Most companies seeking angel funding need far more than investment capital and angel investors are more likely to be successful if they take an active role in their portfolio investments. Working for equity can be a great way to add value for both entrepreneurs and investors, but it certainly has its trials and tribulations. To find out how to make working for equity more effective, I spoke with four people well versed in start-up investments:

DuWayne Peterson, founder of the Pasadena Angels/Colorado Angel Investors and mentor at the Rocky Mountain Innosphere

Max Shapiro, longtime angel investor and founder of People Connect Staffing/Employees Without Paychecks

Brandon Smith, managing partner at Whitefield Capital

Peter Edwards, partner at Sage Law Group and former partner at the Altira Venture Capital Group



Q: How would you suggest structuring an equity agreement?

For consulting agreements, most of the respondents recommended working for a predetermined project-based compensation structure with outlined key deliverables and milestones, as opposed to working on an hourly basis.

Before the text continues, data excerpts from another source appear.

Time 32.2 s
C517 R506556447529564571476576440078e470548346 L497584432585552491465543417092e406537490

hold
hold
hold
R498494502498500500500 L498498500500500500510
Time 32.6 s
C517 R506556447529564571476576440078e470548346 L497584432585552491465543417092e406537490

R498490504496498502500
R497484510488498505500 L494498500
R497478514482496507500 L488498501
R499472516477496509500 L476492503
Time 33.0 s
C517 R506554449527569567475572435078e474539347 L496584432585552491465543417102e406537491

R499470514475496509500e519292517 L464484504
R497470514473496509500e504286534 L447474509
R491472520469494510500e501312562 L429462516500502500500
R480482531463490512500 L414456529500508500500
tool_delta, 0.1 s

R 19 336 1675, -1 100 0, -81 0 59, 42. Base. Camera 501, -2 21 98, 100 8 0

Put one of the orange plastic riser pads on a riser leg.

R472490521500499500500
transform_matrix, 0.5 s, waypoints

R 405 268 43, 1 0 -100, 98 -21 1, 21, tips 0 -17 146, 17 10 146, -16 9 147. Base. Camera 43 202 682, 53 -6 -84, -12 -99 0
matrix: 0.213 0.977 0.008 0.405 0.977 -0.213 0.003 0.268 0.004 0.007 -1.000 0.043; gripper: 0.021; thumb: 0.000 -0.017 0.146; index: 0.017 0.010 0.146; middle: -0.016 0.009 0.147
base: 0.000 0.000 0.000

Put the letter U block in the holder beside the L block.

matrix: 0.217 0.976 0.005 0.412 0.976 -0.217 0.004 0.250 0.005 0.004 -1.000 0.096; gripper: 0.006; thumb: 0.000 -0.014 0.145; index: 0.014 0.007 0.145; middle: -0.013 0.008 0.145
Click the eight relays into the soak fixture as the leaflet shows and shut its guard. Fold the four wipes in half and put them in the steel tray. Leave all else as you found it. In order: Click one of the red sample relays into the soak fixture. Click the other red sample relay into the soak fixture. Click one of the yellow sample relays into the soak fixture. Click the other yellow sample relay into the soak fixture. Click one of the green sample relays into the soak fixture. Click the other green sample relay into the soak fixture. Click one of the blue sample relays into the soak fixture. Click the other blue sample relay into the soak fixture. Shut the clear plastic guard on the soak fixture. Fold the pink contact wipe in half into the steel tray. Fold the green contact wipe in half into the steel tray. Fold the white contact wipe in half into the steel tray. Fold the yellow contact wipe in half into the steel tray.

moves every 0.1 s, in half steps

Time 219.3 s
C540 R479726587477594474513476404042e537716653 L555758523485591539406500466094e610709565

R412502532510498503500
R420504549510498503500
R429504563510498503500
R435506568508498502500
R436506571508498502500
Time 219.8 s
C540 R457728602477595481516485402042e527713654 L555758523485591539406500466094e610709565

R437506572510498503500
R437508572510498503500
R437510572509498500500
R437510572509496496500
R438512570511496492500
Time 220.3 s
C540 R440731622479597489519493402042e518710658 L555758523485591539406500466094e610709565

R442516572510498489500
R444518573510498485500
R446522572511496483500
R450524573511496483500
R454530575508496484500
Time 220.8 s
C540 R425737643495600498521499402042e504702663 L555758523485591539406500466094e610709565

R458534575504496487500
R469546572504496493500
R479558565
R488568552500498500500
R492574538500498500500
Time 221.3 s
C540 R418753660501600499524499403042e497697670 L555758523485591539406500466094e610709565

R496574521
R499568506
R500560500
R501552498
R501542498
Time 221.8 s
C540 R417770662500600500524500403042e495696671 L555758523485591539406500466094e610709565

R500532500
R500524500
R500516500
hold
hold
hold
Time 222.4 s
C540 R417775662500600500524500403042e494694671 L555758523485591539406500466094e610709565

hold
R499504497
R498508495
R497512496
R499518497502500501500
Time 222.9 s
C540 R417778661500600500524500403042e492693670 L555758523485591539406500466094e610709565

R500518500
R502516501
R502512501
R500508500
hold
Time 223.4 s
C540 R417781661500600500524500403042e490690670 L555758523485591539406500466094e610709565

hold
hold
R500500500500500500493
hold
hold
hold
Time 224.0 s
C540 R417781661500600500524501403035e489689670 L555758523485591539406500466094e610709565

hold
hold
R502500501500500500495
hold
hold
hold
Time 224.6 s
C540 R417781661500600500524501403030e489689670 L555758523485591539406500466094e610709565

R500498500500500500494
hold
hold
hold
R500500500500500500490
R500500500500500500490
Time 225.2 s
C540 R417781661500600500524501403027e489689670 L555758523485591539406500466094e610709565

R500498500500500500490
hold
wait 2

“The key suggestion I would give anyone who is interested in working for equity is to make sure you have a clear understanding of your deal with a written agreement that you have reviewed with your lawyer,” said DuWayne Peterson. “All possible situations should be clearly spelled out so there is no misunderstanding on what your arrangement is. A handshake won't cut it. As we all know in the start-up world, ‘stuff happens.’”

Q: Do entrepreneurs value employees/consultants who are willing to work for equity less than those they pay with cash compensation?

Three of the respondents said no. As Peter Edwards said, “If the entrepreneurs are well-advised, they think through the implications of their awards carefully against the backdrop of their growth and fundraising plan. If they understand the value of their equity, they don't take equity compensation lightly.”